The Graduate Center radiated blue light on Tuesday April 2, National Autism Awareness Day, as Lindsay Hand, a freshman special education major, dressed in blue, arrived to show support for autism, an important cause for her and her family.
Hand’s 14-year-old brother has Asperger’s disease. It was a struggle for him and his family, since they did not know right away that he had it. He struggled growing up, having to deal with bullies.
Hand wanted everyone to know that people like her brother had as much potential as anyone else. This made her choose her major and involvement at Kutztown.
“My brother is what wanted to make me become a special education major,” said Hand.
Hand joined 25 to 30 other students at 8 p.m. for pictures and a video taken by a 69 News camera crew. Another picture was taken earlier at 11 a.m.
This event was the beginning of Autism Awareness Month. The Graduate Center will remain blue for the rest of April as part of Autism Speaks’ “Light It Up Blue” campaign. According to lightitupblue.com, about 57,000 people joined this campaign to light up buildings and other structures.
Diagnoses of autism spectrum disorders (ASD) have gone up in recent years. According to the Centers for Disease Control and Prevention, one in 150 children had ASD in 2000, while one in 88 had it in 2008.
Disability Services provides services for around 18 autistic students over the course of the academic year.
The services depend on the documentation that the student provides to the Disability Services Office, according to Maggie Mclaughlin Yannes, provider of disability services at KU. Services could include single rooms, testing accommodations and early registration. Mclaughlin Yannes said that they also meet with each student to get an idea of what would best benefit them.
She believes that programs such as Autism Speaks, an autism advocacy and science organization, and the larger amount of children being diagnosed have increased awareness lately. However, she emphasizes that each case is different, which is why the office provides services case by case.
“People with disabilities in general are often an overlooked diverse population so as always, education to the campus community and the community at large is important,” said Mclaughlin Yannes.

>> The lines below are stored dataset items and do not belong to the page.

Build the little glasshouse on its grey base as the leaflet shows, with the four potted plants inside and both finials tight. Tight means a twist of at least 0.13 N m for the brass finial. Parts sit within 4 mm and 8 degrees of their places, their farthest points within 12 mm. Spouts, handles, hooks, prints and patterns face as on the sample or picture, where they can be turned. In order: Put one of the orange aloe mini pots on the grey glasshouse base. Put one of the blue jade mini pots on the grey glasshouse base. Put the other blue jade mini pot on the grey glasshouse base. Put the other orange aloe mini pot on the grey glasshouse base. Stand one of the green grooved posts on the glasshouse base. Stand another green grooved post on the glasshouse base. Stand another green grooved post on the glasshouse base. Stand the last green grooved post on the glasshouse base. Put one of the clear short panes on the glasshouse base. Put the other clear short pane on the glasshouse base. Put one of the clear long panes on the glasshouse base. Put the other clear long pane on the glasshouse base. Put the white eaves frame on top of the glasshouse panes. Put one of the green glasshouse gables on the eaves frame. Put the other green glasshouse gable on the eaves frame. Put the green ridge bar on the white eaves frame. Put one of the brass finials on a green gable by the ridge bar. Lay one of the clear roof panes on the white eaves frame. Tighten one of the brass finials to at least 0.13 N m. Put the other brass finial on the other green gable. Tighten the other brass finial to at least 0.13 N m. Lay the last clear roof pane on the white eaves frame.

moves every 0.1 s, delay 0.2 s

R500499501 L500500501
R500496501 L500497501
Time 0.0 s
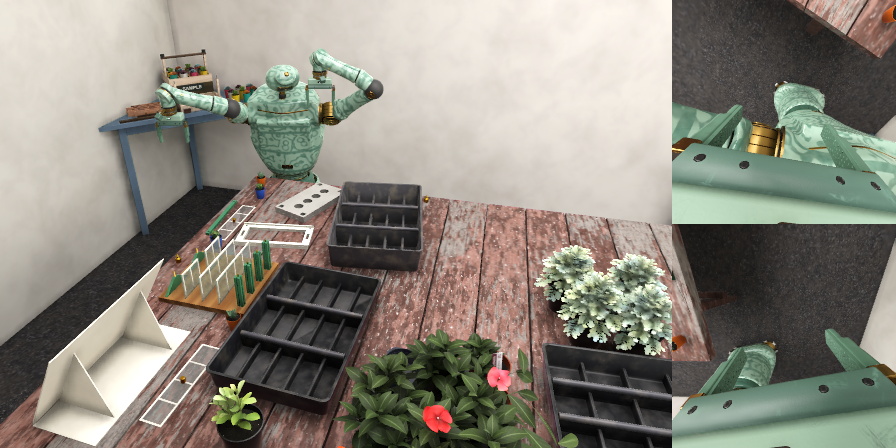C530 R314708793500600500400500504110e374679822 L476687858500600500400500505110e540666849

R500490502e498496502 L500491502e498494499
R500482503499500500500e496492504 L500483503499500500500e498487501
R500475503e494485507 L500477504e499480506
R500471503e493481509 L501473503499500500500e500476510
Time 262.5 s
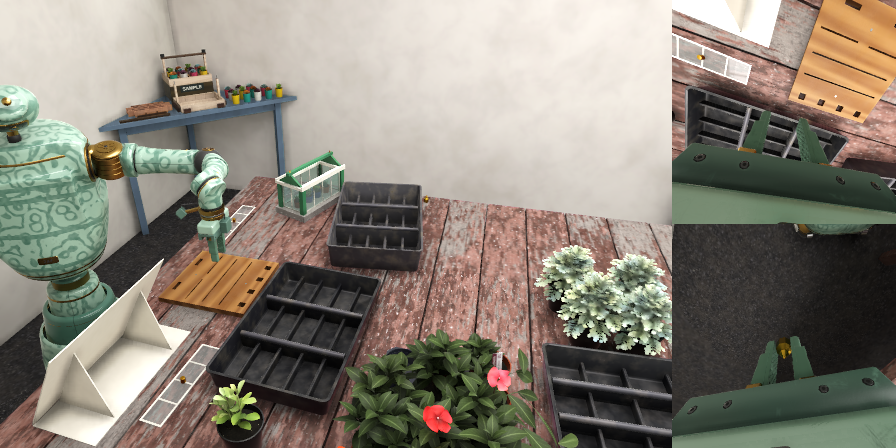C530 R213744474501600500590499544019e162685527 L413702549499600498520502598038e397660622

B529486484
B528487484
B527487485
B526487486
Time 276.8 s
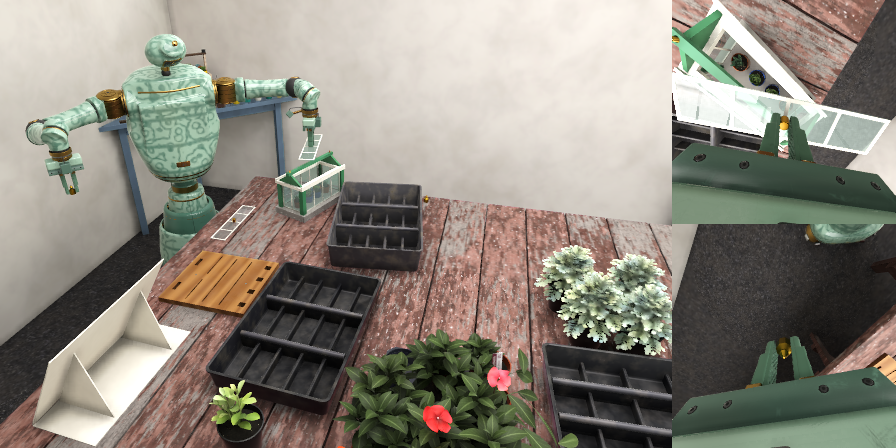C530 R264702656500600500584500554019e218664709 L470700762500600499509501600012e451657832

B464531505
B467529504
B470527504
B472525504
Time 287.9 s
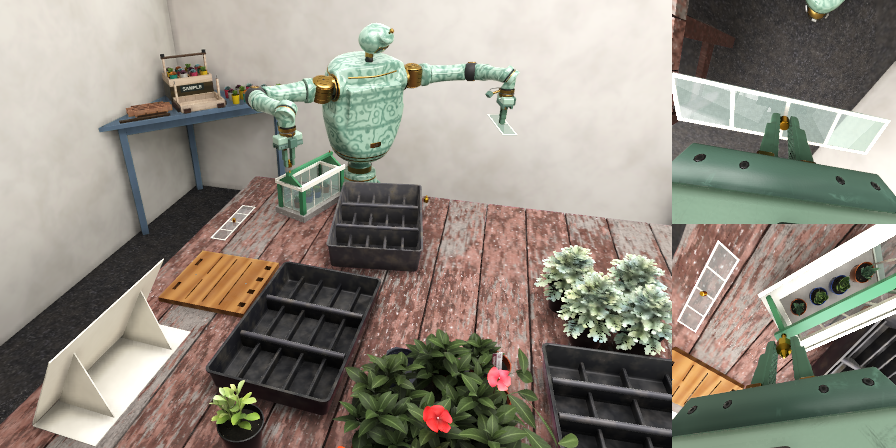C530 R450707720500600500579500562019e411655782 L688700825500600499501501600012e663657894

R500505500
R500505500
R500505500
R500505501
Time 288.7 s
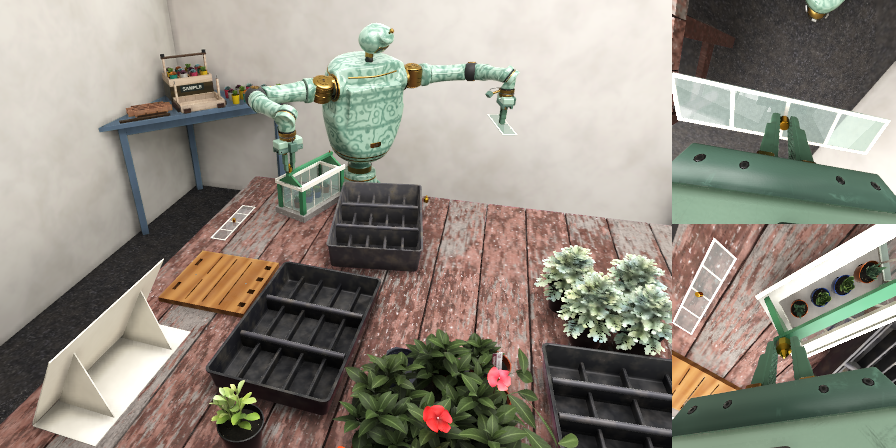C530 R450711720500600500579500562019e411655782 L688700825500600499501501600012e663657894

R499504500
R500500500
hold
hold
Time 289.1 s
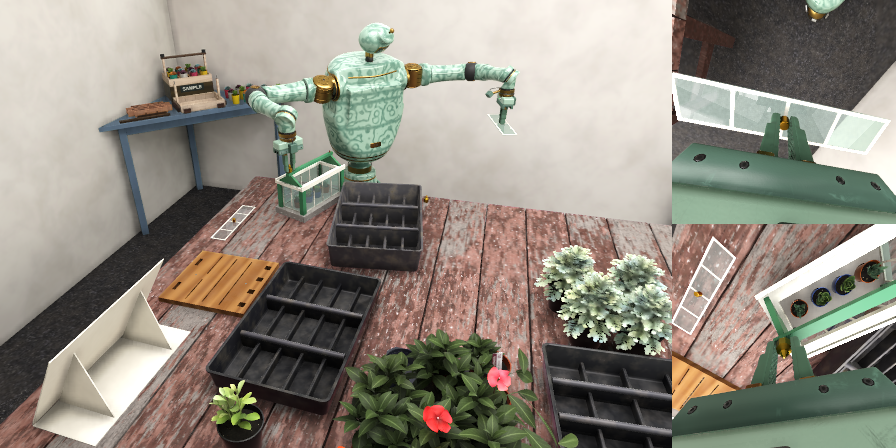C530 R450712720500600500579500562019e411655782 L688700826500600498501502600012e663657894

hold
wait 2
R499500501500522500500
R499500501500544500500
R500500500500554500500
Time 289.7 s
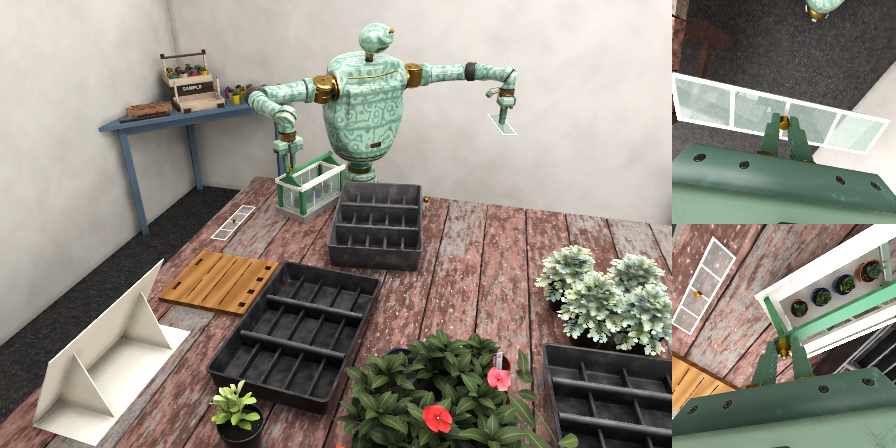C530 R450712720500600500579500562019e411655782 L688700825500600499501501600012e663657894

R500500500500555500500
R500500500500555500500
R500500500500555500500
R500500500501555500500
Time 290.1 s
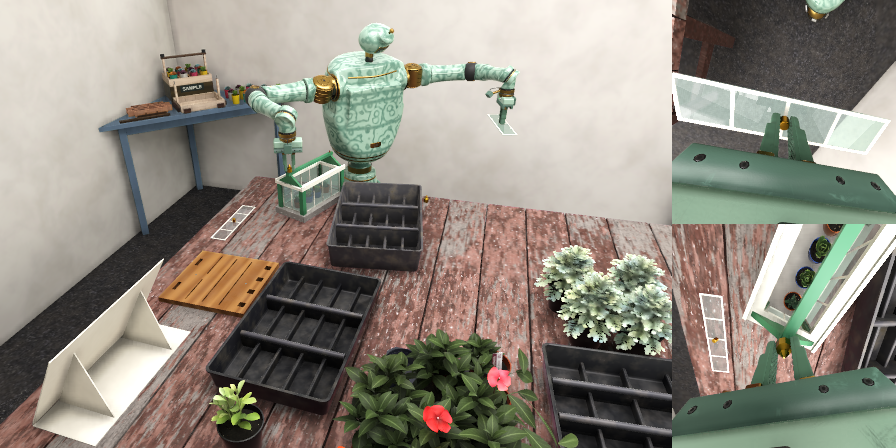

The office received positive feedback from parents and students who found that the services helped the students do well at the university.
“We have students who have excelled by utilizing our services and learning how to navigate a college campus,” said Mclauglin Yannes. “Both parents and students [have expressed] the fact that the services we are able to provide have benefited them.”
Hand believes there is a lot of awareness about autism and other disabilities on campus. There are groups that promote awareness, such as the Delta Alpha Pi Disability Honor Society and Phoenix Group, as well as special education majors.
Hand, a part of Phoenix Group, said the group is small, but the people are passionate about disability awareness. Phoenix Group holds events such as fundraisers and disability panels in which students, including several autistic students, meet and discuss disabilities.
“They can do as much as anyone else if they are given the chance to,” said Hand.